I agree, this seems brittle. A problem is that it is not clear which class is missing. If your classes are ["elephant", "tiger", "rhino"] but your y_true only contains ["elephant", "tiger"] it can not work.

The solution we use in other places is a classes parameter for the loss where you can provide all known classes.

No, the logs are calculated on the predicted probabilities, the bug here was when a certain class was missing in the true labels.

I am using 0.18.1 and have an erorr,

ValueError: y_true contains only one label (2). Please provide the true labels explicitly through the labels argument.

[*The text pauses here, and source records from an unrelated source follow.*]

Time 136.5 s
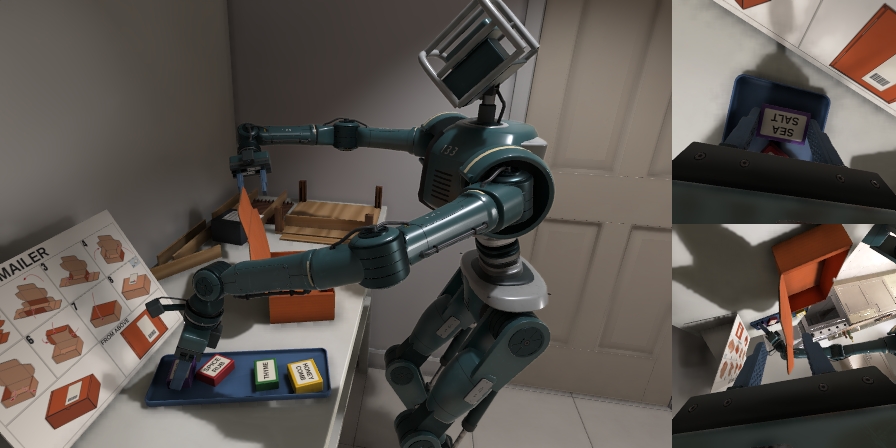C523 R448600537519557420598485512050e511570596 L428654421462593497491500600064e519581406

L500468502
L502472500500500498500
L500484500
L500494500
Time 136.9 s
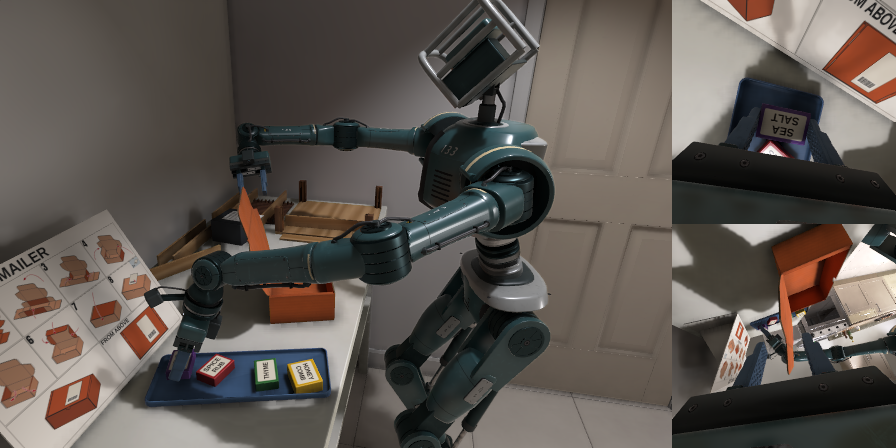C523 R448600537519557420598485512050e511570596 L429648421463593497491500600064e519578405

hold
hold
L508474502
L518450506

#Visualize Log Loss when True value = 1
#y-axis is log loss, x-axis is probabilty that label = 1
#As you can see Log Loss increases rapidly as we approach 0
#But increases slowly as our predicted probability gets closer to 1
import matplotlib.pyplot as plt
import numpy as np
from sklearn.metrics import log_loss

x = [i*.0001 for i in range(1,10000)]
y = [log_loss(y_true=[1],y_pred=[[i*.0001,1-(i*.0001)]],eps=1e-15,labels=None) for i in range(1,10000,1)]

plt.plot(x, y)
plt.axis([-.05, 1.1, -.8, 10])
plt.title("Log Loss when true label = 1")
plt.xlabel("predicted probability")
plt.ylabel("log loss")

plt.show()

The reason for the error has to do with the math. If there there are no members of a certain class of present, then it’s probability is zero. A perfect example would be a situation where both sets are all zero. Log loss depends upon the logarithm of the probability, and if the probability is zero, then the logarithm returns an error, because log(0) is undefined.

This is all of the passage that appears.